As the severity of the situation increases, the threshold for alerting should increase as well. That way when errors do alert, it is a sure thing that they require a response immediately. The alerts are then pushed into the “Alerts Manager” for delivery based on your management rules. The Alerts Manager may decide to withhold warnings altogether, or send them to a much smaller mailing list, whatever filtering helps to ensure the right people receive the right alerts, right when they need them.

alert example definition.png alert file example.png

In Conclusion, A Healthy Application...

Has stable memory usage that fluctuates predictably and doesn’t grow over time. In a system experiencing mild issues, the memory starts to trend upward:

memory leak.png

If left unattended, systems like this may eventually experience outages. Finding the issue this early means there is even time to do some digging, debugging, taking of stack traces, and other such troubleshooting steps before the system must be restarted or recovered. That can really make the difference in identifying and resolving before there are real problems.

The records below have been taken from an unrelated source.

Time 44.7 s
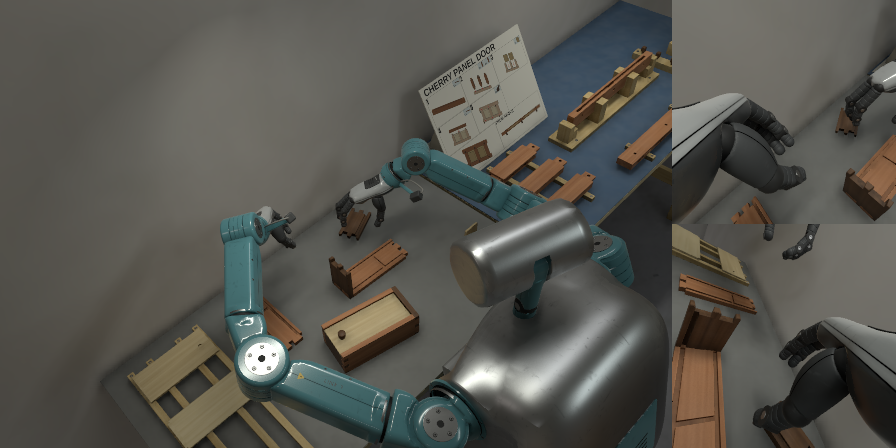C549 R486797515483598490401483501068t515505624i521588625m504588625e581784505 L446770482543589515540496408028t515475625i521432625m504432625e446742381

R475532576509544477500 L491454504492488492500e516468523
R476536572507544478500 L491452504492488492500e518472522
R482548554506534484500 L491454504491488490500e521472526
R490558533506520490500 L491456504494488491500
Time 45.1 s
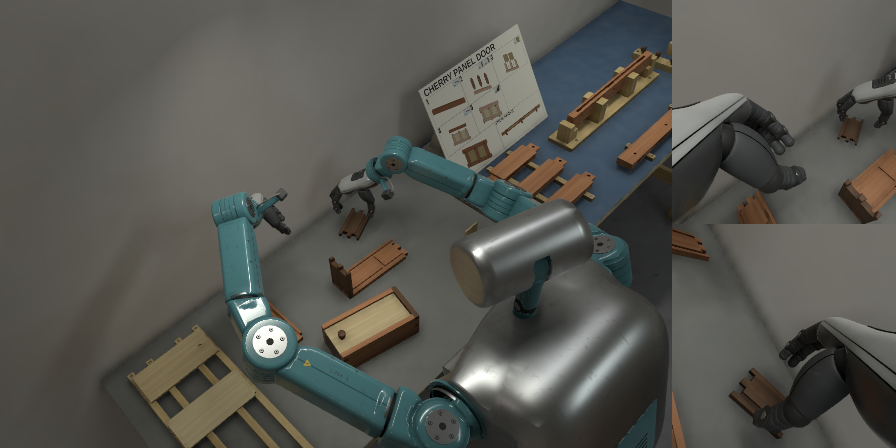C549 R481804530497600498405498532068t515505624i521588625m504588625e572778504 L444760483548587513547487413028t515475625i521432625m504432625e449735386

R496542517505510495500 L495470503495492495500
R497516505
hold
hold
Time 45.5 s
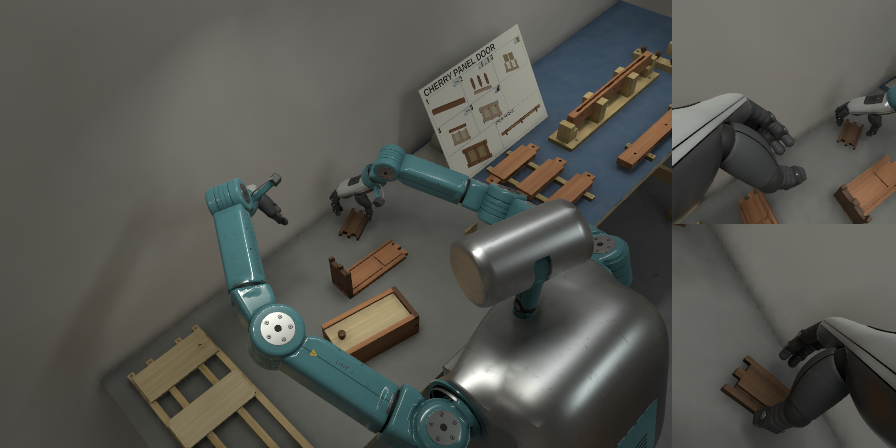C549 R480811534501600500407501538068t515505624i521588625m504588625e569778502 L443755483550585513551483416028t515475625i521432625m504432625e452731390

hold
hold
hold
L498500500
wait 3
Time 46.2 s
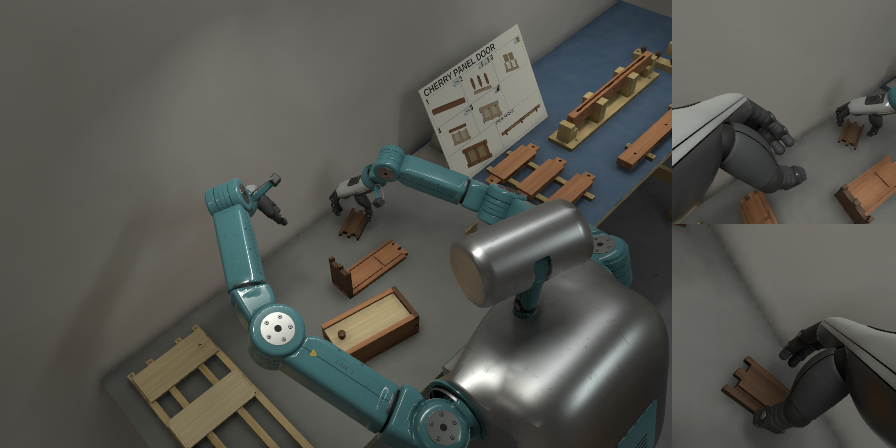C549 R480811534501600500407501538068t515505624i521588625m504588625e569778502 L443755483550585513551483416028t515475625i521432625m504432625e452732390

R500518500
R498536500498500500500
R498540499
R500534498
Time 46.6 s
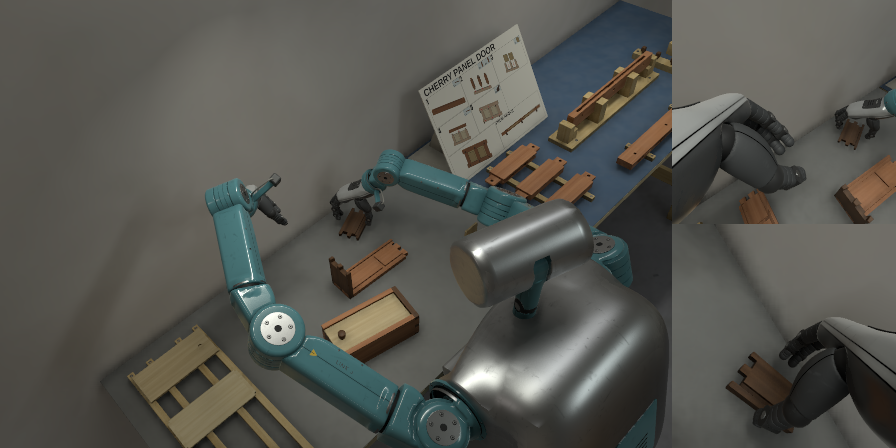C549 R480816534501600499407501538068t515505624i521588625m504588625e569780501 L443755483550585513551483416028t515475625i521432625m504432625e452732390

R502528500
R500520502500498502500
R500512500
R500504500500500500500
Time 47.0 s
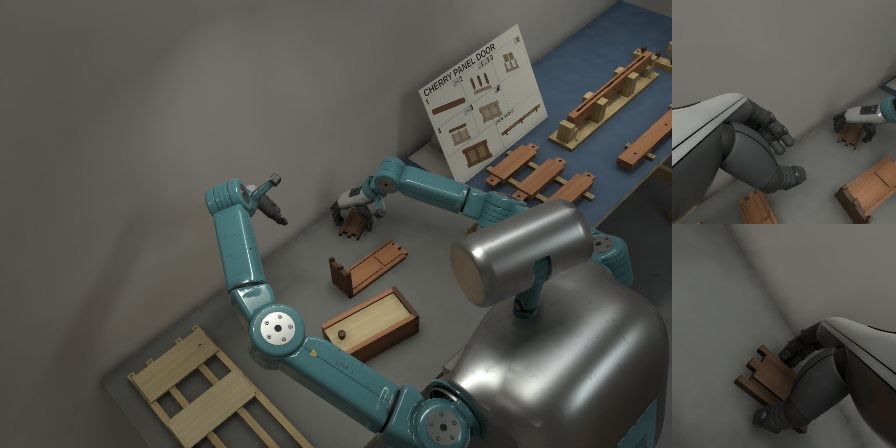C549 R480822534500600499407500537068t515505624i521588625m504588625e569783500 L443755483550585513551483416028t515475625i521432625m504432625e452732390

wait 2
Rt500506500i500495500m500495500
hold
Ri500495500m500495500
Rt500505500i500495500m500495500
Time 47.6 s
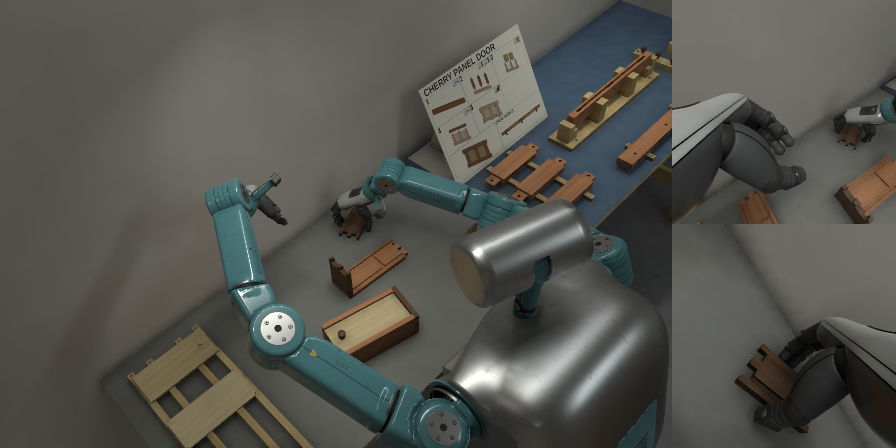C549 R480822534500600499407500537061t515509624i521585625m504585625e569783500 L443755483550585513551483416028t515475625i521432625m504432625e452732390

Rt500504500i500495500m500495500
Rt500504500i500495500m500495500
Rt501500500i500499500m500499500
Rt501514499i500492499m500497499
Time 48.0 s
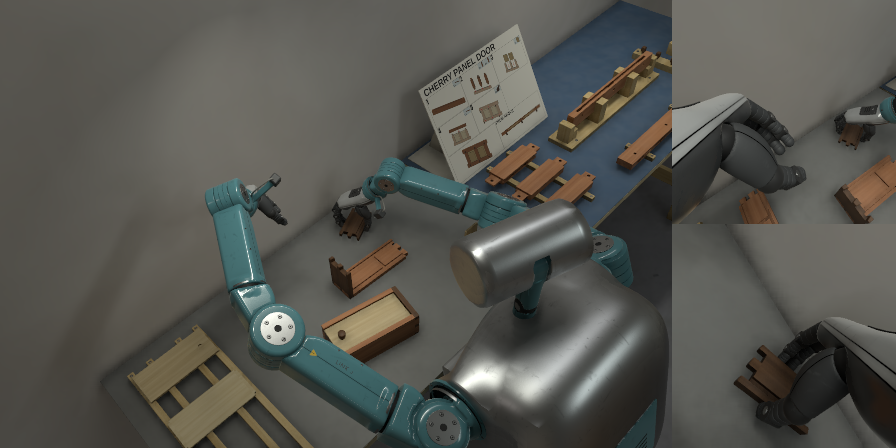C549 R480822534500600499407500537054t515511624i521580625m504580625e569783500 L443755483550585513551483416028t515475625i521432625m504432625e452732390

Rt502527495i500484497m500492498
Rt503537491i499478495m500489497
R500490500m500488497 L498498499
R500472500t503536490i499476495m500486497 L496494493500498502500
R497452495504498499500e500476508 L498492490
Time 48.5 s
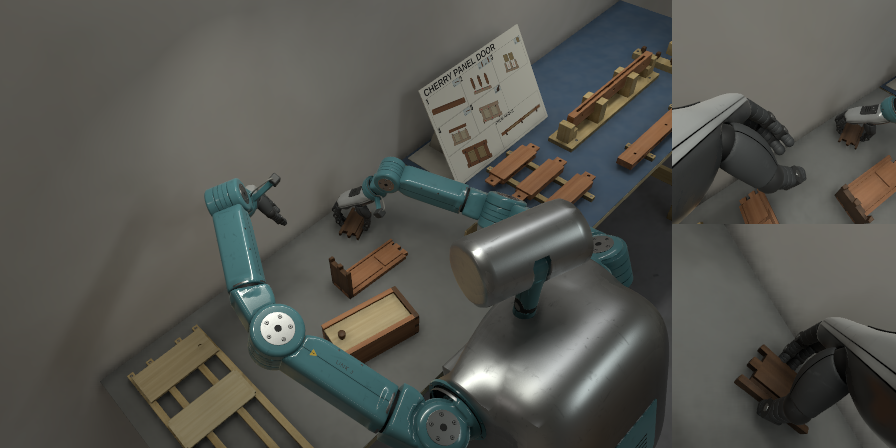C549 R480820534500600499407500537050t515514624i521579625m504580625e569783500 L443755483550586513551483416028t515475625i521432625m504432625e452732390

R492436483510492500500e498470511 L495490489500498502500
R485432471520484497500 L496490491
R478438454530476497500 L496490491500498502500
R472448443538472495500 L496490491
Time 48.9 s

One metric which makes for good alerting is the total number of failed stream entries, which can indicate there’s an issue writing to the database even before the queue has started to fill up. Other alerts may include warnings and errors based around percentages of memory used or queues filled, which depend on how long the queues take to fill up and how long the state has been at its increased usage.

Prometheus has all of the tools necessary to make this possible across a variety of infrastructures and use cases. Set it up on a local machine and poke around at what ThingWorx metrics are available to meet your monitoring needs.